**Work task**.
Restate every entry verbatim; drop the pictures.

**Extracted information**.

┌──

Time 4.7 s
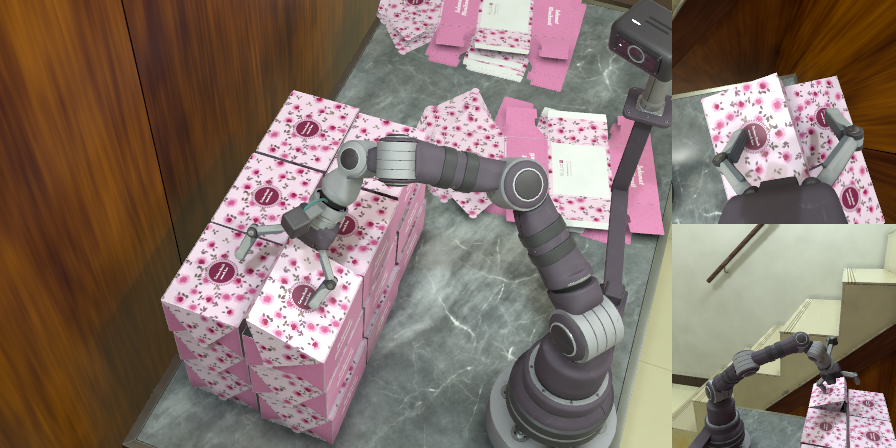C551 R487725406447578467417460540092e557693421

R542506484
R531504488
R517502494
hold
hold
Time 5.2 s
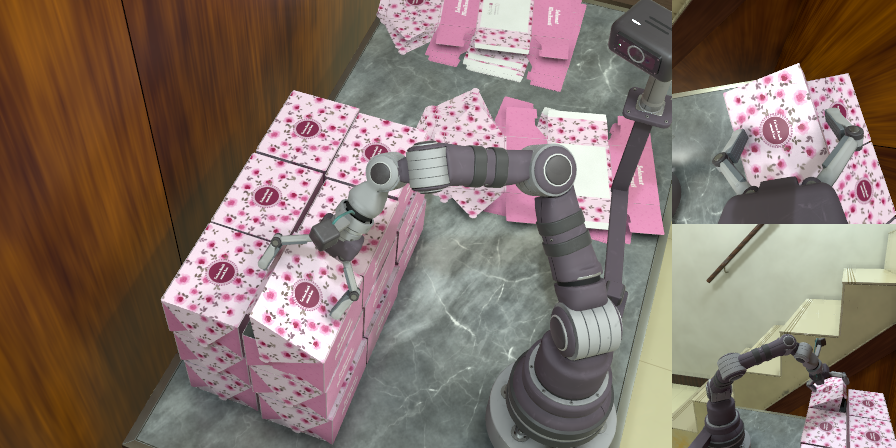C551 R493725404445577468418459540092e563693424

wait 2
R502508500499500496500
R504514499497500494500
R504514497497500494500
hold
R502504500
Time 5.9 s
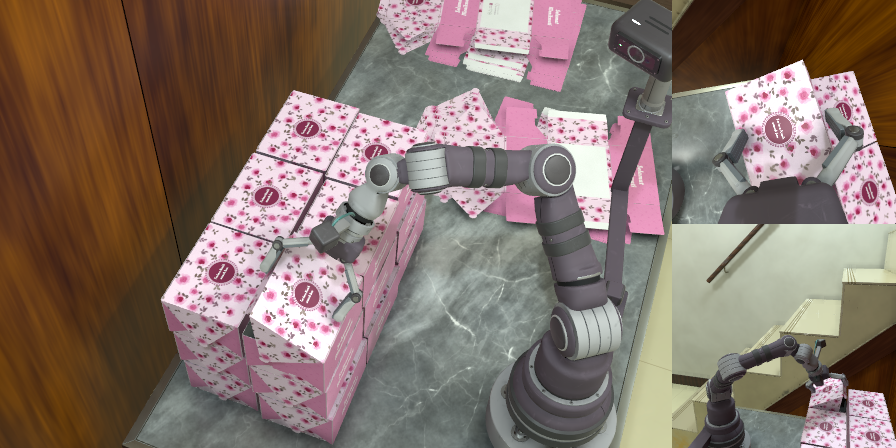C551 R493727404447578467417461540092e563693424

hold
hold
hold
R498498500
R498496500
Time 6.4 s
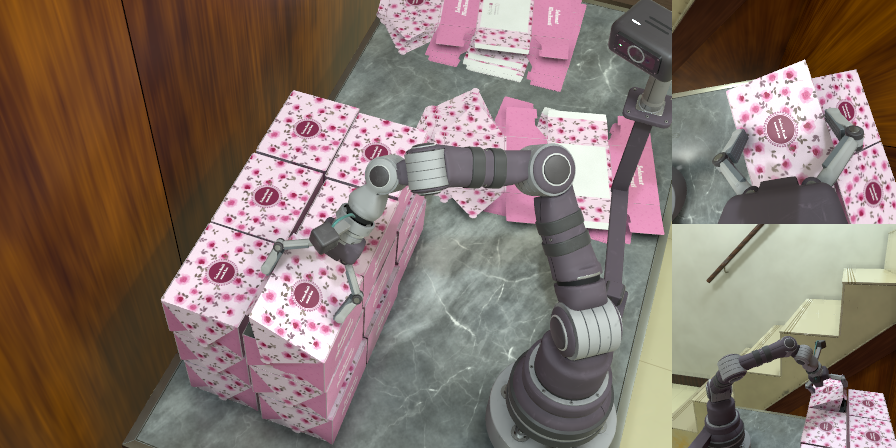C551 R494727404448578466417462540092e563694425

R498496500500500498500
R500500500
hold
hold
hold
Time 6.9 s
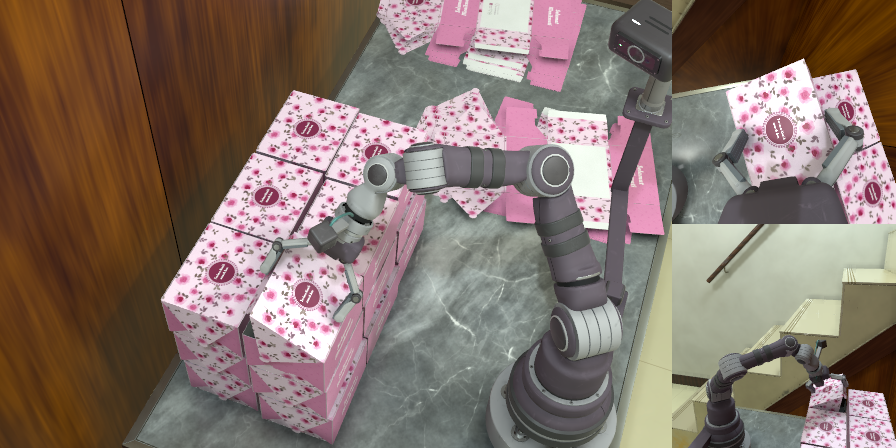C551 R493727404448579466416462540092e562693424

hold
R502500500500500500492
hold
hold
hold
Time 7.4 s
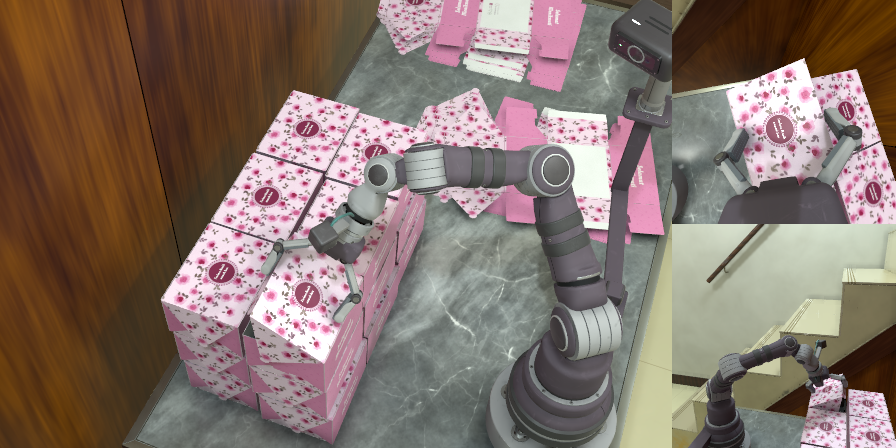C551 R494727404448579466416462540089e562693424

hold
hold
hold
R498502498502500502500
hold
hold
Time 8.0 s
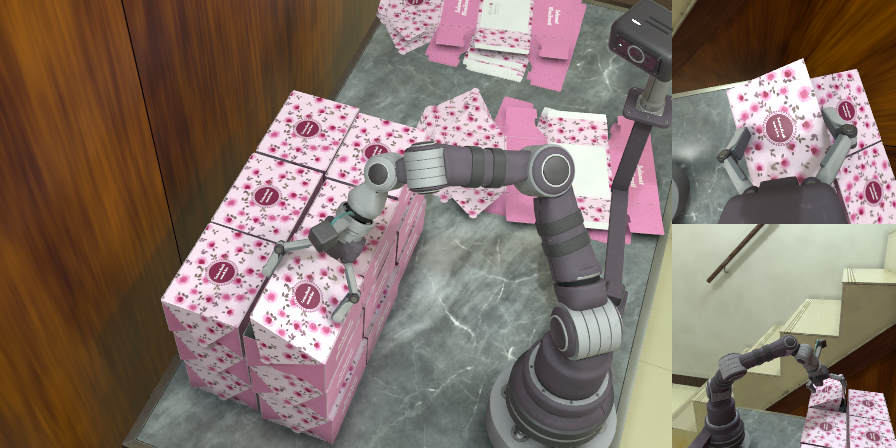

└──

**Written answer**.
Time 4.7 s
C551 R487725406447578467417460540092e557693421

R542506484
R531504488
R517502494
hold
hold
Time 5.2 s
C551 R493725404445577468418459540092e563693424

wait 2
R502508500499500496500
R504514499497500494500
R504514497497500494500
hold
R502504500
Time 5.9 s
C551 R493727404447578467417461540092e563693424

hold
hold
hold
R498498500
R498496500
Time 6.4 s
C551 R494727404448578466417462540092e563694425

R498496500500500498500
R500500500
hold
hold
hold
Time 6.9 s
C551 R493727404448579466416462540092e562693424

hold
R502500500500500500492
hold
hold
hold
Time 7.4 s
C551 R494727404448579466416462540089e562693424

hold
hold
hold
R498502498502500502500
hold
hold
Time 8.0 s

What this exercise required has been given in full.